Both HWS and LWS pullets showed delayed age of onset of egg production, and a considerable proportion of LWS females never mature [49, 50]. Delayed sexual maturity for LWS females were attributed to anorexia because it was possible to induce egg laying by force-feeding. Moreover, sexually matured LWS females were heavier at 56 days of age than those that did not show sexual maturation later in life . Other studies have also indicated a relationship between viral integration and traits related to reproduction. Gavora et al  reported that certain virus-producing ev -loci, ev-10 or 19 and 12, and silent gene ev -1 can affect egg productivity for layers. Also, the total number of ev -loci per genome was significantly related to body weight at first egg and mature body weight . The body weight of LWS juvenile females is related to that of sexually matured LWS females and sexual maturation might be related to the number of ALVE integration and the ALVE expression. Therefore, it is not surprising that high expression of ALVE is correlated to the low juvenile body weight in female chickens.

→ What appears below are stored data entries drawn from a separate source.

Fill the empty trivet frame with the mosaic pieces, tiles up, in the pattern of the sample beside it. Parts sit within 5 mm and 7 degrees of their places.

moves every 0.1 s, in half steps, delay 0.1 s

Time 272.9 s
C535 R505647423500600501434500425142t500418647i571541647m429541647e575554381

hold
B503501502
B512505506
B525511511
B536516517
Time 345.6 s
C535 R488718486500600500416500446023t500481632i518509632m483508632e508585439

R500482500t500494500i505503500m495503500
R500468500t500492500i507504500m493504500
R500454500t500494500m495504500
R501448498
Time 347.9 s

Quantitative trait locus (QTL) analysis has been performed after crossing the HWS and LWS lines and more than 13 growth-related QTLs were identified all with minor individual effects [16, 53] and a high degree of epistasis . Although the exact location of ALVE integrations remain to be defined, our results are consistent with the QTL data in that we present data that multiple proviral loci together contribute to one aspect of the phenotype, namely to the low weight of pullets.